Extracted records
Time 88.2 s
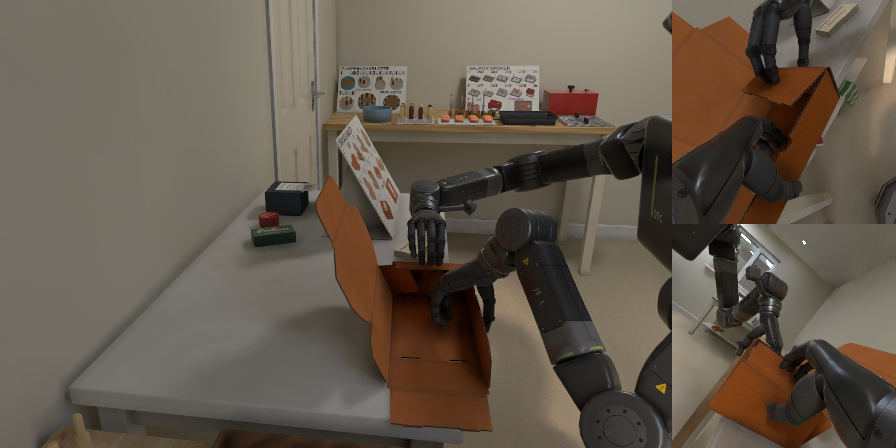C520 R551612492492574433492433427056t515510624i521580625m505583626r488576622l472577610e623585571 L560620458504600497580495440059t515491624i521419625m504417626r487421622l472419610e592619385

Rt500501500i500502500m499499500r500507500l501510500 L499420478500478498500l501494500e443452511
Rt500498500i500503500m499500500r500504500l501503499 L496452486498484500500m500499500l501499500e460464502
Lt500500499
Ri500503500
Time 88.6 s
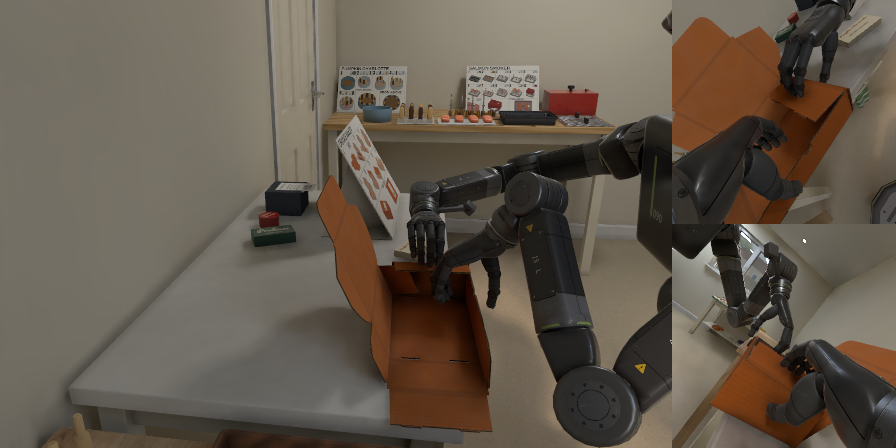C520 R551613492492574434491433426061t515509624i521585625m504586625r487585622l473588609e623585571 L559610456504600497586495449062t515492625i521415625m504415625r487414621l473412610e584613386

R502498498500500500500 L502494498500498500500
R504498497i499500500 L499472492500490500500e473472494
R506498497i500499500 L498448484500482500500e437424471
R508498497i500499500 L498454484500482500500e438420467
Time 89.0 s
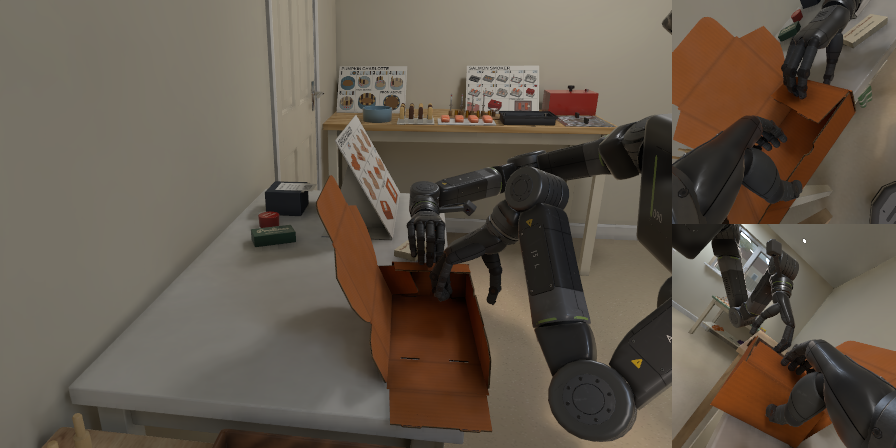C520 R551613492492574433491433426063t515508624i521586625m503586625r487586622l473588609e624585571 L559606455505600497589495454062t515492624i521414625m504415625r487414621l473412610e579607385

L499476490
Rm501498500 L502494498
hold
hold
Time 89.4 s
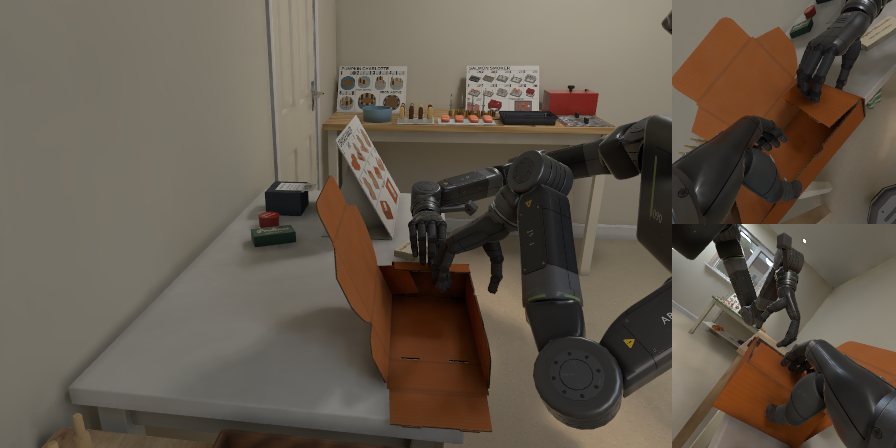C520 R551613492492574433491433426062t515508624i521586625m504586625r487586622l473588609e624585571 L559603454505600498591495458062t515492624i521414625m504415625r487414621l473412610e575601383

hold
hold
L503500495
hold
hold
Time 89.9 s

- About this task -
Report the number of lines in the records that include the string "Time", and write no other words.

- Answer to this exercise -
5